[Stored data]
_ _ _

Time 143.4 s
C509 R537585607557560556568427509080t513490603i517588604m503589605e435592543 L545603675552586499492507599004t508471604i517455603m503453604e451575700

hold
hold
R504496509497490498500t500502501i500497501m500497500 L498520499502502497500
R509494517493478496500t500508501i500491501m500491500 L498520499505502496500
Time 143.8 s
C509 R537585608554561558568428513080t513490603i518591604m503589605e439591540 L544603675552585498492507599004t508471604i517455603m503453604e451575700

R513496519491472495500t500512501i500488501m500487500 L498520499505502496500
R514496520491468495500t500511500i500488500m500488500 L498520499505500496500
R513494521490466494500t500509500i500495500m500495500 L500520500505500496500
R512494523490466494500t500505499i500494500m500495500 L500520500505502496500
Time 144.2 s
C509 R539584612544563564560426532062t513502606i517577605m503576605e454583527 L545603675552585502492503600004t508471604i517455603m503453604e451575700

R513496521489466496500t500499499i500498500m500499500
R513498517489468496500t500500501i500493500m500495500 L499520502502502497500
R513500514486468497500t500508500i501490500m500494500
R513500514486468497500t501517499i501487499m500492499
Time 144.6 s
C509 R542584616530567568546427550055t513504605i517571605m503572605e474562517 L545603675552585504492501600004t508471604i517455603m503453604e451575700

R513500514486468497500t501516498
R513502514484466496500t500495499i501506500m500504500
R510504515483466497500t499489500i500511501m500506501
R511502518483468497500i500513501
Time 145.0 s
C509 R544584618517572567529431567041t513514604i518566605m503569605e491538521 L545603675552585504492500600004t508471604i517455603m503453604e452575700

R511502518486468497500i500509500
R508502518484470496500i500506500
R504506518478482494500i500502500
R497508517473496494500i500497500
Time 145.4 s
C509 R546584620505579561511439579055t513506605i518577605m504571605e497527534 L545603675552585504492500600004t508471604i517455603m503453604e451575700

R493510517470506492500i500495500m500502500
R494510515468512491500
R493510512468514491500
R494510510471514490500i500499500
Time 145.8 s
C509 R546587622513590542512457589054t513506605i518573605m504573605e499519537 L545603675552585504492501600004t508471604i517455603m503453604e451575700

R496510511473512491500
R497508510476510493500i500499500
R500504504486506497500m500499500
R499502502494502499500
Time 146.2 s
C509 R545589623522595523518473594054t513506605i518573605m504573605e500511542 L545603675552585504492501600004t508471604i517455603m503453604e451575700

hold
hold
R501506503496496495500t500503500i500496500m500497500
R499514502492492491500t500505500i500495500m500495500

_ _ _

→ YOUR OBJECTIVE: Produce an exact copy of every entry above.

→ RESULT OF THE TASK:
Time 143.4 s
C509 R537585607557560556568427509080t513490603i517588604m503589605e435592543 L545603675552586499492507599004t508471604i517455603m503453604e451575700

hold
hold
R504496509497490498500t500502501i500497501m500497500 L498520499502502497500
R509494517493478496500t500508501i500491501m500491500 L498520499505502496500
Time 143.8 s
C509 R537585608554561558568428513080t513490603i518591604m503589605e439591540 L544603675552585498492507599004t508471604i517455603m503453604e451575700

R513496519491472495500t500512501i500488501m500487500 L498520499505502496500
R514496520491468495500t500511500i500488500m500488500 L498520499505500496500
R513494521490466494500t500509500i500495500m500495500 L500520500505500496500
R512494523490466494500t500505499i500494500m500495500 L500520500505502496500
Time 144.2 s
C509 R539584612544563564560426532062t513502606i517577605m503576605e454583527 L545603675552585502492503600004t508471604i517455603m503453604e451575700

R513496521489466496500t500499499i500498500m500499500
R513498517489468496500t500500501i500493500m500495500 L499520502502502497500
R513500514486468497500t500508500i501490500m500494500
R513500514486468497500t501517499i501487499m500492499
Time 144.6 s
C509 R542584616530567568546427550055t513504605i517571605m503572605e474562517 L545603675552585504492501600004t508471604i517455603m503453604e451575700

R513500514486468497500t501516498
R513502514484466496500t500495499i501506500m500504500
R510504515483466497500t499489500i500511501m500506501
R511502518483468497500i500513501
Time 145.0 s
C509 R544584618517572567529431567041t513514604i518566605m503569605e491538521 L545603675552585504492500600004t508471604i517455603m503453604e452575700

R511502518486468497500i500509500
R508502518484470496500i500506500
R504506518478482494500i500502500
R497508517473496494500i500497500
Time 145.4 s
C509 R546584620505579561511439579055t513506605i518577605m504571605e497527534 L545603675552585504492500600004t508471604i517455603m503453604e451575700

R493510517470506492500i500495500m500502500
R494510515468512491500
R493510512468514491500
R494510510471514490500i500499500
Time 145.8 s
C509 R546587622513590542512457589054t513506605i518573605m504573605e499519537 L545603675552585504492501600004t508471604i517455603m503453604e451575700

R496510511473512491500
R497508510476510493500i500499500
R500504504486506497500m500499500
R499502502494502499500
Time 146.2 s
C509 R545589623522595523518473594054t513506605i518573605m504573605e500511542 L545603675552585504492501600004t508471604i517455603m503453604e451575700

hold
hold
R501506503496496495500t500503500i500496500m500497500
R499514502492492491500t500505500i500495500m500495500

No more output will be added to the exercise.